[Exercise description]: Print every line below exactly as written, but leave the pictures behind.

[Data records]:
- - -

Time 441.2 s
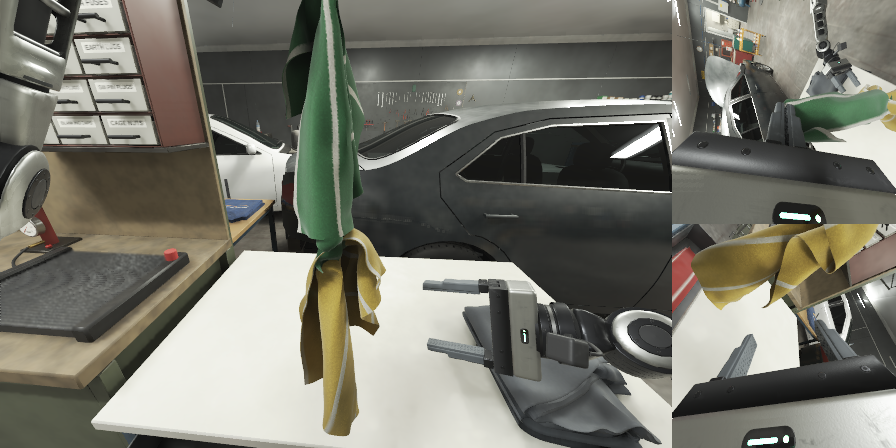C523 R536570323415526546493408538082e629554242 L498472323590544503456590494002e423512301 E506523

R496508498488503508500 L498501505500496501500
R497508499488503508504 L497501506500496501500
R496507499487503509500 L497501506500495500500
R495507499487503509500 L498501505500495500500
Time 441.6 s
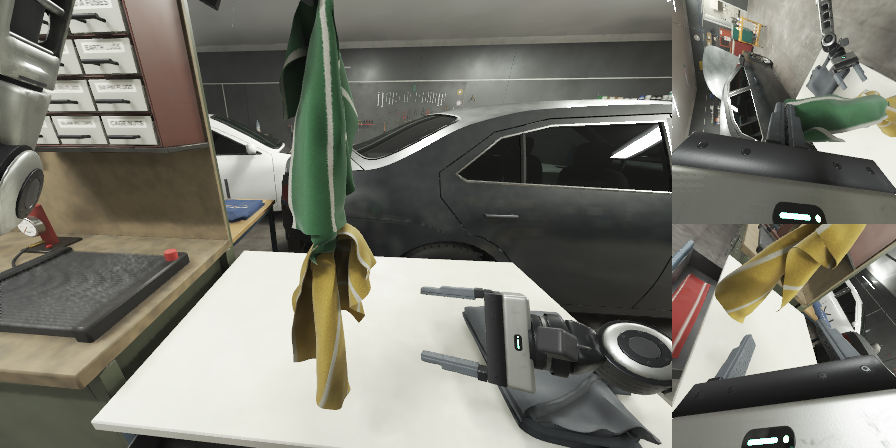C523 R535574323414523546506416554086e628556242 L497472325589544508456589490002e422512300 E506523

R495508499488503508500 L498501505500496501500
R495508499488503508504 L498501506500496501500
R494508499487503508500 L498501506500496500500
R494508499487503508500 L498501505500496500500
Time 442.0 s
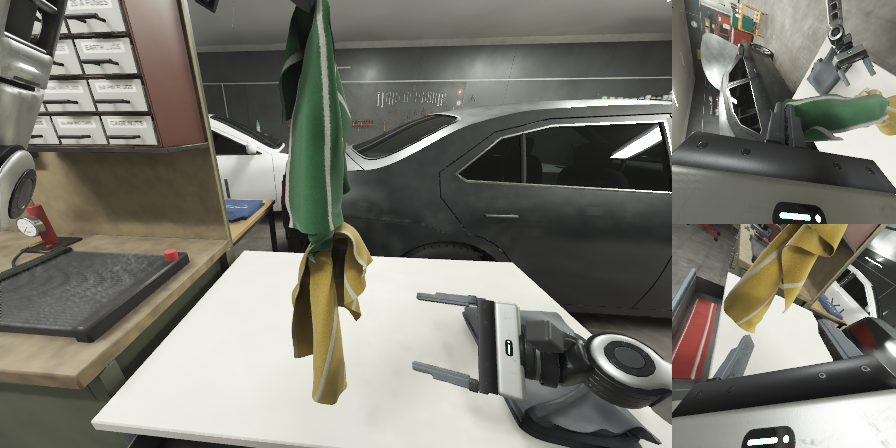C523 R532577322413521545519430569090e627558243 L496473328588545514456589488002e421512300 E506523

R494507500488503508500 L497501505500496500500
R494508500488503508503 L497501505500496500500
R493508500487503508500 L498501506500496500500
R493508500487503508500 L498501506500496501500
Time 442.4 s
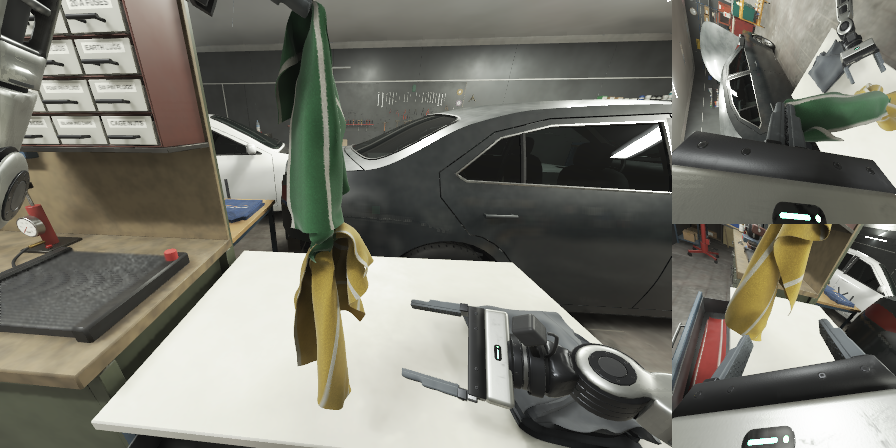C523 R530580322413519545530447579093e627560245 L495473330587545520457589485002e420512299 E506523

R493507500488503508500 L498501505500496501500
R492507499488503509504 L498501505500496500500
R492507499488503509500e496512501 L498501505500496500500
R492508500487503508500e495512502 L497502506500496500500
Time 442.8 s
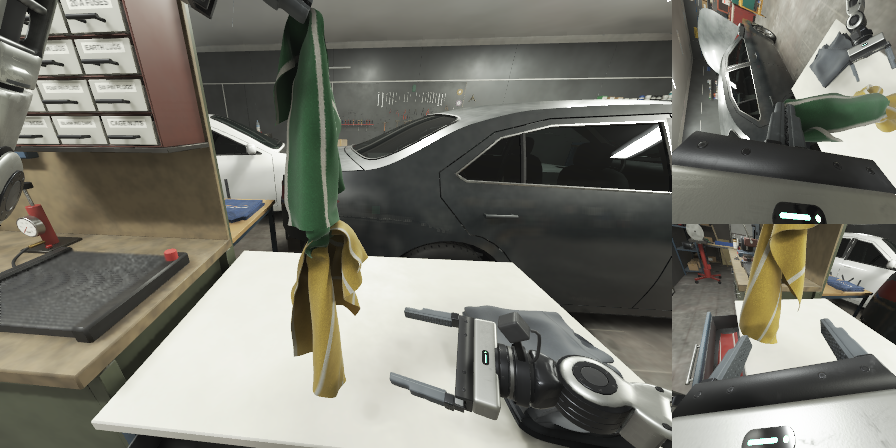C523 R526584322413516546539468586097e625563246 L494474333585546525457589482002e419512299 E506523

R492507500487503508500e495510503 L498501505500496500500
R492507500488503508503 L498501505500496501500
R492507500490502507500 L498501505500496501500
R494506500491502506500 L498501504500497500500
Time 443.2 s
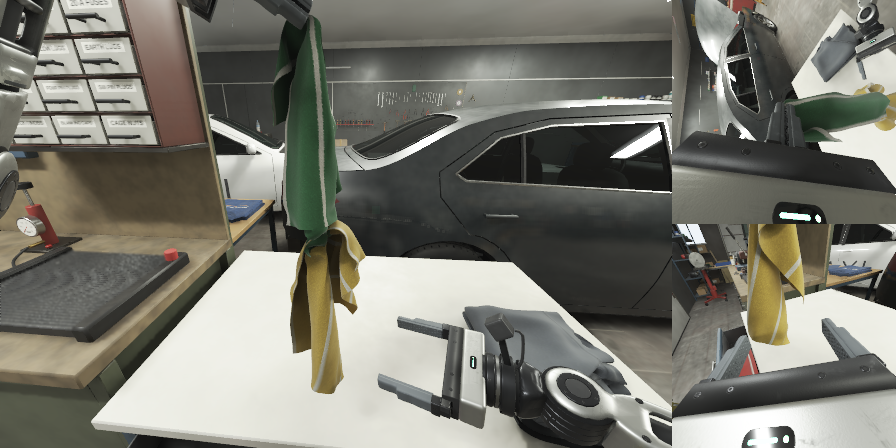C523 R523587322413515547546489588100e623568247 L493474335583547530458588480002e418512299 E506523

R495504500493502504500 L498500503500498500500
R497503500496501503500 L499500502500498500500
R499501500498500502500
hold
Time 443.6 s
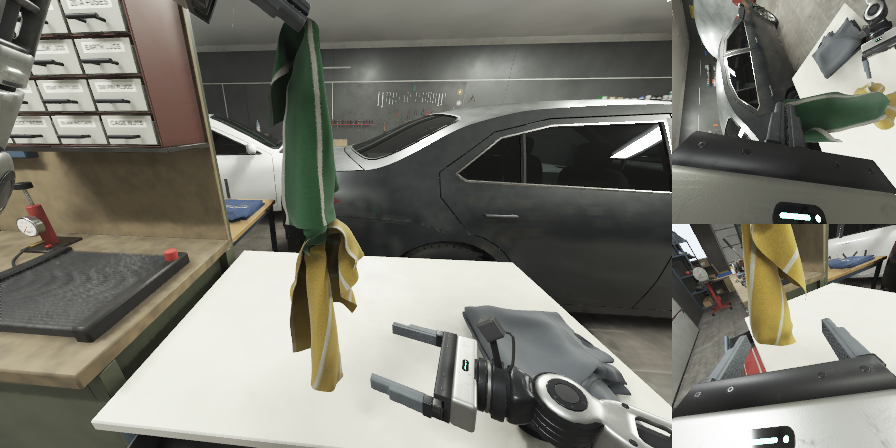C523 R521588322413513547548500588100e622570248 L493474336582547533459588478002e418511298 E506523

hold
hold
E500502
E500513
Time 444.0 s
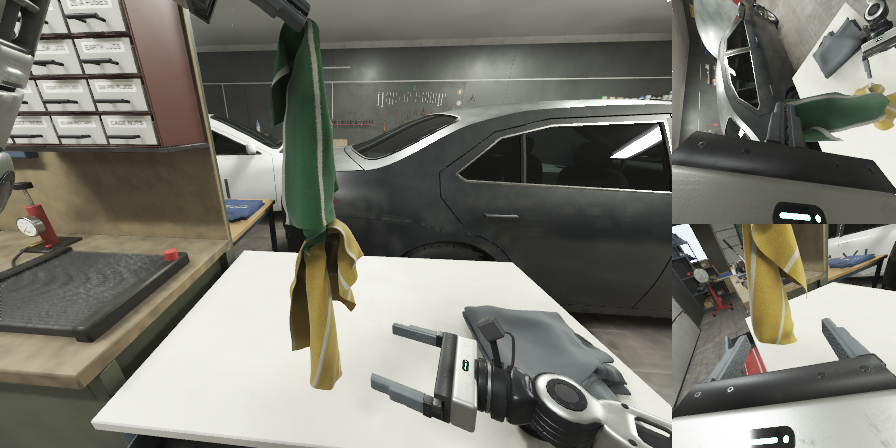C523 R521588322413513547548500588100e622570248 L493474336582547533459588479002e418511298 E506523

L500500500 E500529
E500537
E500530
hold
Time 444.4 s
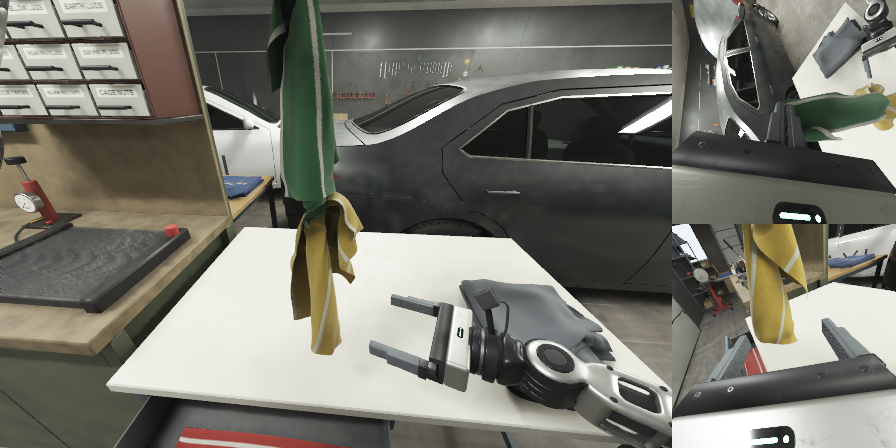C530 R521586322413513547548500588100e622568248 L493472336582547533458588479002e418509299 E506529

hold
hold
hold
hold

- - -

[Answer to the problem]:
Time 441.2 s
C523 R536570323415526546493408538082e629554242 L498472323590544503456590494002e423512301 E506523

R496508498488503508500 L498501505500496501500
R497508499488503508504 L497501506500496501500
R496507499487503509500 L497501506500495500500
R495507499487503509500 L498501505500495500500
Time 441.6 s
C523 R535574323414523546506416554086e628556242 L497472325589544508456589490002e422512300 E506523

R495508499488503508500 L498501505500496501500
R495508499488503508504 L498501506500496501500
R494508499487503508500 L498501506500496500500
R494508499487503508500 L498501505500496500500
Time 442.0 s
C523 R532577322413521545519430569090e627558243 L496473328588545514456589488002e421512300 E506523

R494507500488503508500 L497501505500496500500
R494508500488503508503 L497501505500496500500
R493508500487503508500 L498501506500496500500
R493508500487503508500 L498501506500496501500
Time 442.4 s
C523 R530580322413519545530447579093e627560245 L495473330587545520457589485002e420512299 E506523

R493507500488503508500 L498501505500496501500
R492507499488503509504 L498501505500496500500
R492507499488503509500e496512501 L498501505500496500500
R492508500487503508500e495512502 L497502506500496500500
Time 442.8 s
C523 R526584322413516546539468586097e625563246 L494474333585546525457589482002e419512299 E506523

R492507500487503508500e495510503 L498501505500496500500
R492507500488503508503 L498501505500496501500
R492507500490502507500 L498501505500496501500
R494506500491502506500 L498501504500497500500
Time 443.2 s
C523 R523587322413515547546489588100e623568247 L493474335583547530458588480002e418512299 E506523

R495504500493502504500 L498500503500498500500
R497503500496501503500 L499500502500498500500
R499501500498500502500
hold
Time 443.6 s
C523 R521588322413513547548500588100e622570248 L493474336582547533459588478002e418511298 E506523

hold
hold
E500502
E500513
Time 444.0 s
C523 R521588322413513547548500588100e622570248 L493474336582547533459588479002e418511298 E506523

L500500500 E500529
E500537
E500530
hold
Time 444.4 s
C530 R521586322413513547548500588100e622568248 L493472336582547533458588479002e418509299 E506529

hold
hold
hold
hold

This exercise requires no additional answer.